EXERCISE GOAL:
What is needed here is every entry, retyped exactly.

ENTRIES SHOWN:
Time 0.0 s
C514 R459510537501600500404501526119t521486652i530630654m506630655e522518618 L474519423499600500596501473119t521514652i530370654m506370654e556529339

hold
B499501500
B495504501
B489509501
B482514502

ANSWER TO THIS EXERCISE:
Time 0.0 s
C514 R459510537501600500404501526119t521486652i530630654m506630655e522518618 L474519423499600500596501473119t521514652i530370654m506370654e556529339

hold
B499501500
B495504501
B489509501
B482514502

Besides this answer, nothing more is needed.